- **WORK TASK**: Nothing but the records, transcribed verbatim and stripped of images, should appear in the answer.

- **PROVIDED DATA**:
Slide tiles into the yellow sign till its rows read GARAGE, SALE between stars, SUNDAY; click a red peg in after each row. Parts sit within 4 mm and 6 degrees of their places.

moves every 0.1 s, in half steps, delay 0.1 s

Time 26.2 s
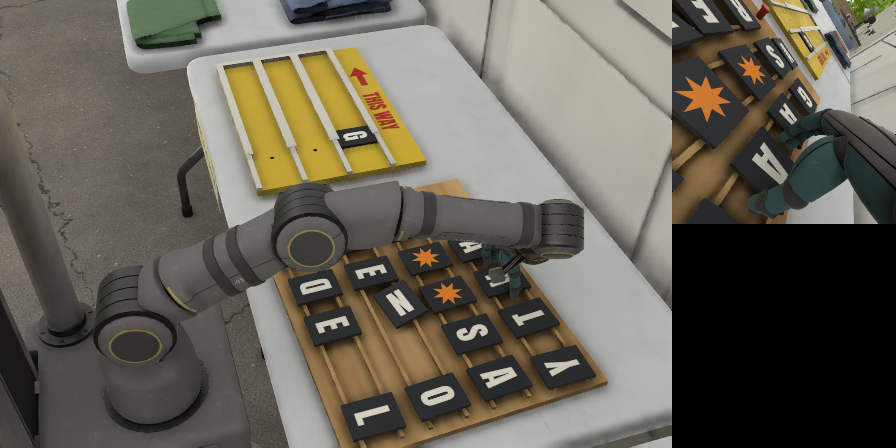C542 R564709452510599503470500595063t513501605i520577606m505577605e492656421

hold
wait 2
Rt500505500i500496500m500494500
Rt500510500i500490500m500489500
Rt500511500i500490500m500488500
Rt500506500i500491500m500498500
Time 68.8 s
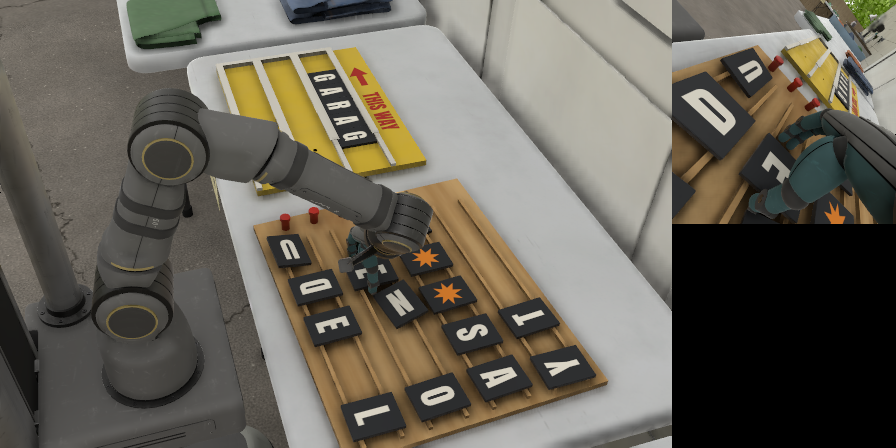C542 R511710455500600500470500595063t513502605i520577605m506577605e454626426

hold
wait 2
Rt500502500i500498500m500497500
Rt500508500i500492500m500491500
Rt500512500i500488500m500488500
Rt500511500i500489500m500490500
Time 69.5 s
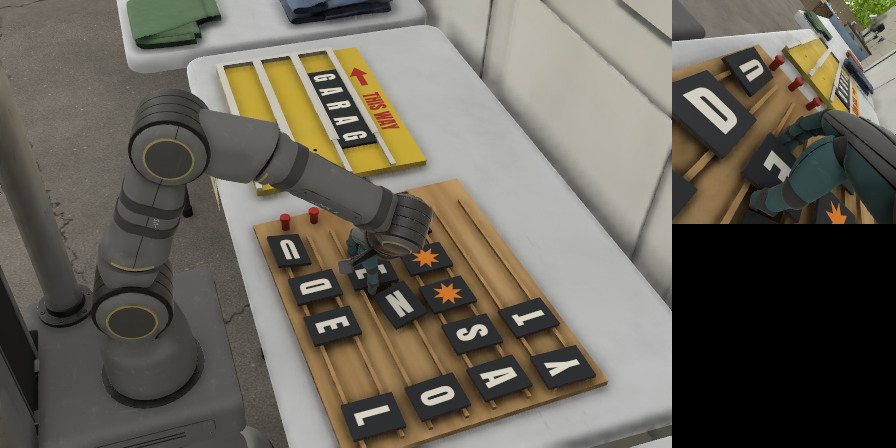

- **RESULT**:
Slide tiles into the yellow sign till its rows read GARAGE, SALE between stars, SUNDAY; click a red peg in after each row. Parts sit within 4 mm and 6 degrees of their places.

moves every 0.1 s, in half steps, delay 0.1 s

Time 26.2 s
C542 R564709452510599503470500595063t513501605i520577606m505577605e492656421

hold
wait 2
Rt500505500i500496500m500494500
Rt500510500i500490500m500489500
Rt500511500i500490500m500488500
Rt500506500i500491500m500498500
Time 68.8 s
C542 R511710455500600500470500595063t513502605i520577605m506577605e454626426

hold
wait 2
Rt500502500i500498500m500497500
Rt500508500i500492500m500491500
Rt500512500i500488500m500488500
Rt500511500i500489500m500490500
Time 69.5 s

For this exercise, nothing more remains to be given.